When the Trump administration announced its plan to rescind DACA last year, Arias was in the middle of applying to residency programs. He worried that they might reconsider whether to continue accepting DACA recipients because they could run the risk of losing their trainees midstream if DACA were eliminated.
But some residency programs aren’t letting the uncertainty cloud their decisions.
“We want programs to be able to choose from the best and brightest and to be able to select applicants who would be best suited for their institutions and communities, regardless of status,” said Atul Grover, the executive vice president at the Association of American Medical Colleges, which represents medical schools and teaching hospitals.
Residency programs take a risk with every student they admit, not just Dreamers, added Sunny Nakae, the assistant dean for admissions at Loyola’s medical school. “The threat that looms over DACA obviously adds a more foreseeable risk,” she said. But “there’s no guarantee that anybody … is going to finish.”
Arias toyed with the idea of waiting a year before applying; he thought maybe the political climate would cool by then.
“But we decided it was now or never,” Arias said of himself and the other Dreamers in his graduating class.
He recently applied to renew his DACA status, he said, and is trying to simply focus on “the craft of learning medicine,” not the turmoil surrounding the immigration debate. If DACA were eliminated, he and other recipients would lose their status at different times, whenever their two-year terms ended.

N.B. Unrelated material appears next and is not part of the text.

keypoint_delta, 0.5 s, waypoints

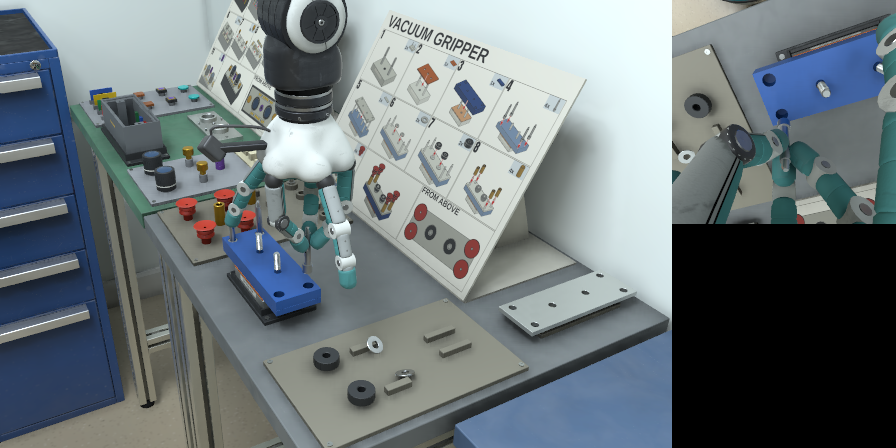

Before DACA, people without permission to live and work in the U.S. couldn’t get medical residencies because they didn’t have work authorization, Nakae explained.
Raquel Rodriguez, 30, was one of the few undocumented students who started medical school before DACA was created.
Rodriguez, who was born in Mexico City and raised in San Diego, is a second-year family medicine resident in Southern California. She also declined to disclose the name of her residency program.
Rodriguez received her undergraduate degree from Harvard University in 2009. But because she had neither immigration papers nor DACA, her academic counselor discouraged her from applying to medical school, explaining that she wouldn’t be able to secure a residency spot, she said.
She applied anyway, and in 2011 she started medical school at UCLA.
“I applied, but didn’t think I’d get in, and then I did and I had no idea how I was going to pay for it,” she recalled.
Medical school is expensive — the median in-state tuition at a public medical school was about $37,000 for the 2017-18 academic year, according to the Association of American Medical Colleges.
Rodriguez’s friends from Harvard helped her pay for her first year. Then in June 2012, DACA paved the way for other financial opportunities. By patching together scholarships and loans, Rodriguez got herself through her remaining years of medical school.
She will finish her medical residency training next year. She also has a master’s degree in public policy and hopes to find a job that combines both disciplines. She’s still not sure what that will look like, but she knows she wants to give back to low-income communities.
So does Arias. Members of his family didn’t have health insurance because of their legal status, so he’d like to serve populations who also struggle with limited access to coverage and care, he said.
“I see the role I can play in my community,” he said. “I don’t want that to be stripped away from me.”